2. **Preventability**: Will the proposed fixes prevent recurrence?
3. **Testability**: Can we verify the fixes work?
4. **Generalizability**: Are there similar issues we should address?
5. **Sustainability**: Will fixes remain effective long-term?
## Best Practices
### Do's
**Start RCA immediately** after incident resolution
**Involve multiple people** for diverse perspectives
**Use data** to support each "Why" answer
**Focus on processes**, not people
**Document everything** even if it seems obvious
**Assign owners** to all prevention actions
**Set deadlines** for prevention implementation
**Follow up** to ensure actions completed
### Don'ts
**Don't rush** - Thorough RCA takes time
**Don't blame** - Focus on systemic issues
**Don't accept vague answers** - "System was slow" → "Query took 4.5s"

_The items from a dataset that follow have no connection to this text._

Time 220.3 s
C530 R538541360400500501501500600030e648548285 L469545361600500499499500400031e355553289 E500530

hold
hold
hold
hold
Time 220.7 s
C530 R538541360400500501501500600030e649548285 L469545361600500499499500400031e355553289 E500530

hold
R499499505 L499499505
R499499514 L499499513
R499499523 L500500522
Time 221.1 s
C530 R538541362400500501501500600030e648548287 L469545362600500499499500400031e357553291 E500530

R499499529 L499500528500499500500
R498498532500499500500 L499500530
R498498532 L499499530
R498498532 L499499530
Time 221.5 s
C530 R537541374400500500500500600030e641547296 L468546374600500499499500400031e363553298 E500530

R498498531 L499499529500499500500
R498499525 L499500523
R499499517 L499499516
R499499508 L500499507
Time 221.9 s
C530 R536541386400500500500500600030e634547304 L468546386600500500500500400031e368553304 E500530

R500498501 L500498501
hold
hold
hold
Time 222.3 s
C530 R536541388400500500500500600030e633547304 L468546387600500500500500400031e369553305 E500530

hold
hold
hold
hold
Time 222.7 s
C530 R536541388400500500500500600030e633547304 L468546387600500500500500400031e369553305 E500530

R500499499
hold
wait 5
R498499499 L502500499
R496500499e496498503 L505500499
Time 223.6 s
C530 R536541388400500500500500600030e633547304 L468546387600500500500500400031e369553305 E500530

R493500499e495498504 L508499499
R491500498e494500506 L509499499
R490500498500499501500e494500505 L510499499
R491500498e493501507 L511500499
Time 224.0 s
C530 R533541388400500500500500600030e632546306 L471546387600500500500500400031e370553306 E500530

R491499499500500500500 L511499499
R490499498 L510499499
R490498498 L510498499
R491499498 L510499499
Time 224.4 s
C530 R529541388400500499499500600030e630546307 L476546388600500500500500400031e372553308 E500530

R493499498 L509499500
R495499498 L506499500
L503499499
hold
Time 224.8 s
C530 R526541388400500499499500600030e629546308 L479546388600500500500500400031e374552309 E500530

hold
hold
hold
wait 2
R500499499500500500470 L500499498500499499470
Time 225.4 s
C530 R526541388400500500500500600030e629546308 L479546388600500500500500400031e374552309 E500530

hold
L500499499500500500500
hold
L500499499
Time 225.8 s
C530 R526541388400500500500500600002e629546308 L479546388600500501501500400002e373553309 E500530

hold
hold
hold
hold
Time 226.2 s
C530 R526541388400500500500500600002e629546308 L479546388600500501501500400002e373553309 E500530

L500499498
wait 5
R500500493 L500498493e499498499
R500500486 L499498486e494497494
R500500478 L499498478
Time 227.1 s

**Don't stop at technical fixes** - Address process and monitoring too
**Don't skip documentation** - Future incidents benefit from past RCAs
**Don't forget to close the loop** - Verify prevention actions worked
## Quick Reference
| Technique | Best For | Output |
|-----------|----------|--------|
| **5 Whys** | Sequential cause-effect chains | Linear cause chain → root cause |
| **Fishbone** | Multiple potential causes | Categorized causes diagram |
| **Timeline** | Cascading failures, timing issues | Chronological event sequence |
| Root Cause Type | Fix Strategy |
|-----------------|--------------|
| **Missing validation** | Add validation at boundary + tests |
| **Missing error handling** | Add try/catch + logging + monitoring |
| **Performance issue** | Optimize + add performance test + alert |
| **Configuration error** | Fix config + add validation + documentation |
| **Process gap** | Update process + add checklist + training |
---
**Usage**: When debugging is complete, perform RCA to understand why the bug existed and how to prevent similar issues. Use 5 Whys for most cases, Fishbone for complex multi-factor incidents, Timeline for cascading failures.